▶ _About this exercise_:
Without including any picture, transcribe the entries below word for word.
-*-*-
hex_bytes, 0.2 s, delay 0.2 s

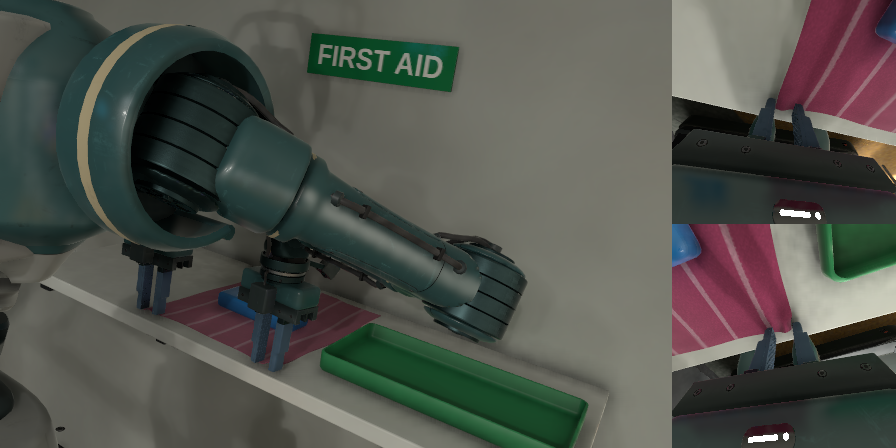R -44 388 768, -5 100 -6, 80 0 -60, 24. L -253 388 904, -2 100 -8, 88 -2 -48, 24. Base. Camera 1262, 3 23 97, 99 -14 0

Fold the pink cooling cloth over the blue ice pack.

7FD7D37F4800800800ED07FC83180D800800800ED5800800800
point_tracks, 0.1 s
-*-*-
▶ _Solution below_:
hex_bytes, 0.2 s, delay 0.2 s

R -44 388 768, -5 100 -6, 80 0 -60, 24. L -253 388 904, -2 100 -8, 88 -2 -48, 24. Base. Camera 1262, 3 23 97, 99 -14 0

Fold the pink cooling cloth over the blue ice pack.

7FD7D37F4800800800ED07FC83180D800800800ED5800800800
point_tracks, 0.1 s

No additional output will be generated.